Kennedy’s disease is rare, it effects men as this is typically pasted now by their mom’s. The mother has symptoms but is a carrier. It is very complex as how it effects every male differently but remains the same disease. They say it is slow progressing and you can live a long time with the disease. As it can change the attitudes and the life styles of those effected . To Learn more about Kennedy’s disease Please visit: www.kennedysdisease.org
I am a wife, mother, and a grandmother . I truly enjoy spending as much time with all of my grandchildren as I can as they grow up so fast , enjoying life is of the utmost importance … I try daily to find the positive in every situation , as some days it can be more difficult then the next but we have to try . I have started to this blog for many different reasons .. To start I would really like to help others with frugal living, recipes, Eating healthy, and bringing attention to a rare disease that is near and dear to my heart as it affects my family and many others but doesn’t have the enough exposure.
I myself have been diving into this living with less trying to cut my expenses and trying to go without certain products. As I feel that as I get older I do not truly need so much. So I am challenging myself to start eliminating unnecessary products in my life. Today’s society has us buying so many different products because they better then what we had before. Do we need more products and how much better are they then what we own already?

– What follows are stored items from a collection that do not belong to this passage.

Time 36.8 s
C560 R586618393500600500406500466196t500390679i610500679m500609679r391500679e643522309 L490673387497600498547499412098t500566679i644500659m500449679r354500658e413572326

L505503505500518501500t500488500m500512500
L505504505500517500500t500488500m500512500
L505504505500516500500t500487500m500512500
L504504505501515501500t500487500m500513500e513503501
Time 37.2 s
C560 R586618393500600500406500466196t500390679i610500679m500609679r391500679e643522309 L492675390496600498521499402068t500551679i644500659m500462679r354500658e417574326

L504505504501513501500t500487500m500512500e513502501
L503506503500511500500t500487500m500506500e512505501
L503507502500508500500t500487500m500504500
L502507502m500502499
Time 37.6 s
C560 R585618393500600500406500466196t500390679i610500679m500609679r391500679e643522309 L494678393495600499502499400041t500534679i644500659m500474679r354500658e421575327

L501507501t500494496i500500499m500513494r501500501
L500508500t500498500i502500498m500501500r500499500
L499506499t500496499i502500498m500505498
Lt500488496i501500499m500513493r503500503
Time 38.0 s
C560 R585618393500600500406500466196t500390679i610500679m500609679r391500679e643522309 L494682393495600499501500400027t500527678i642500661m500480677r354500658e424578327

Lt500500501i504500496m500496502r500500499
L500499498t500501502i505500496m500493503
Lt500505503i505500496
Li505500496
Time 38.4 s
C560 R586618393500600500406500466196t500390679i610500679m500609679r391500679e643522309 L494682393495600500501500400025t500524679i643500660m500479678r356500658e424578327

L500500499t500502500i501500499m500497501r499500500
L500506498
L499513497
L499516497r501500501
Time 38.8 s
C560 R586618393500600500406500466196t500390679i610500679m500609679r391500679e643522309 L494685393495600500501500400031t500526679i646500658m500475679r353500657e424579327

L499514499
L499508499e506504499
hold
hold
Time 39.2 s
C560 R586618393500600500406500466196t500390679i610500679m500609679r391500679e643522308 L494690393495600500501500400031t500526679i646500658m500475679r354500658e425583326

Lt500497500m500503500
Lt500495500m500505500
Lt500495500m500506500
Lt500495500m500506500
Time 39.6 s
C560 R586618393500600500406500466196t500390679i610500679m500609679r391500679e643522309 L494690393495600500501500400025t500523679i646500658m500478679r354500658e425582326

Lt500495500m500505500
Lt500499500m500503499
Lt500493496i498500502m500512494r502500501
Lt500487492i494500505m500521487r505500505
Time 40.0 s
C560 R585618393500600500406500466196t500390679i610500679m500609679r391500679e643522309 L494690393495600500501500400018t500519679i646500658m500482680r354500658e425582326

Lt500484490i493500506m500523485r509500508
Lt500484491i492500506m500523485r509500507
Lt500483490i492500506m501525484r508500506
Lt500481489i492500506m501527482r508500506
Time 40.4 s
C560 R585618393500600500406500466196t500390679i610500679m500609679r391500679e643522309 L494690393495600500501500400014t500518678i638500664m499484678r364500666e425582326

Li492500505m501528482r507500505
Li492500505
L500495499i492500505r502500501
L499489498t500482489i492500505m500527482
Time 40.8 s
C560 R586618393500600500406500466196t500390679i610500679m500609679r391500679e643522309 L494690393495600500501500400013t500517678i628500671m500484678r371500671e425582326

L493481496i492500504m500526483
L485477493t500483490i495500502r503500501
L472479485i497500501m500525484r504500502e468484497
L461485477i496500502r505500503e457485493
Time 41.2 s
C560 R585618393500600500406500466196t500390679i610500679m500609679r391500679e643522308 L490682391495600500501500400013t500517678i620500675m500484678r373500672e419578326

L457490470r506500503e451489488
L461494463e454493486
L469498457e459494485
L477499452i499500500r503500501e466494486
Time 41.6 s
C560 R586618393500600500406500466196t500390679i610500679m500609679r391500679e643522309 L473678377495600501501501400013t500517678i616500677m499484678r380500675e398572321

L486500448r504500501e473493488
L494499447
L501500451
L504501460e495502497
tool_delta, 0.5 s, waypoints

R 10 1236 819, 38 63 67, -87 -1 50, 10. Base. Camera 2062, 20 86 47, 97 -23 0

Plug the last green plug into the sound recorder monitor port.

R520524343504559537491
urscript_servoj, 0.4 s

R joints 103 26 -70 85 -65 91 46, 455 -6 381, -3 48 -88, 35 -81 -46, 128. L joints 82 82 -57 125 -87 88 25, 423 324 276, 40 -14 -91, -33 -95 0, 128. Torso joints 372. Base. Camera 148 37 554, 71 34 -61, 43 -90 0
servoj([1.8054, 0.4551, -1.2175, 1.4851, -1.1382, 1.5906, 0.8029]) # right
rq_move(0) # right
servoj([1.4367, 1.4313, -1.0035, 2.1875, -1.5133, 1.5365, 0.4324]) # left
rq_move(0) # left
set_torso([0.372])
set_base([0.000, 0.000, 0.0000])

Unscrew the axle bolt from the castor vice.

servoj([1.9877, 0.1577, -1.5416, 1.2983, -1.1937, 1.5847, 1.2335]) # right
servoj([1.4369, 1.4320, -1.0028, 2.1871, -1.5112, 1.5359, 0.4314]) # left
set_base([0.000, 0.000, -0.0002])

I call it “keeping up with the Jones” as because the neighbor has a new car you suddenly want to get a new car but do we need the new car or can we maintain the one we have to help it last as long as possible?
I enjoy cooking, finding New recipes, always looking for healthy alternatives so as I continue to try new recipes I would love to share them with my opinion of the recipe. Recipes and cooking are truly a passion of mine .. I enjoy spending hours in the kitchen finding different recipes and alternatives to cut the some of the unhealthy out of the recipes. As we all always want to become healthier and try new delicious recipes.
But I first I must say I am on a journey all of my own . My husband was diagnosed with Kennedy’s disease , which is rare and unknown for the most part around the world. After many years of not knowing what exactly was going on with him, we found the right Doctor who would listen and take the time to ask questions, look at patterns and be ready to help when we had no idea what or why this was happening. It was all discovered because my husband was always exhausted, working 2 jobs to support our family . Well after many different avenues the Specialist decided to ask for a DNA test for Kennedy’s disease- (Kennedy’s Disease (also known as Spinal Bulbar Muscular Atrophy, SBMA, or Kennedy’s Syndrome) is a rare and currently incurable and FAQ-non-treatable X-linked recessive genetic progressive neuro-muscular disease. Both the spinal and bulbar neurons are affected causing muscle weakness and wasting (atrophy) throughout the body which is most noticeable in the extremities (legs/arms), it is also especially noticeable in the face and throat, and causes speech and swallowing difficulties, along with major muscle cramps as well as other symptoms.) when it came back positive we had some answers but not nearly as many as we would like. Still 3 years later we don’t have all the answers but a better understanding as to what is to come, but there is no cure or medication to help with the symptoms, there are many therapies that you can do, speech, physical to name a few. However this disease affects everyone differently and the progression is different with every person. We went to San Diego ,California in November of 2016 and met a lot of wonderful researchers and a lot of great people we now call friends as we talk through social media. However there is not a lot of information to help support those who suffer from this rare disease. With the help of others I am hoping to bring awareness to this rare disease and build support for those who suffer and their partners as we can all use some more resources.
Kennedy’s Disease is near and dear to my heart as my husband suffers from this rare disease, I would like to continue to raise awareness as to help researchers learn how to help the many who struggle with this rare disease daily. I have had the opportunity to meet some great people through websites and conferences as we continue to learn more and more about what affects it has all of daily lives whether we are partners, or the inflicted ones. There is always a new challenge and as I would like to do as much as we can together to help one another with whatever needs to be done.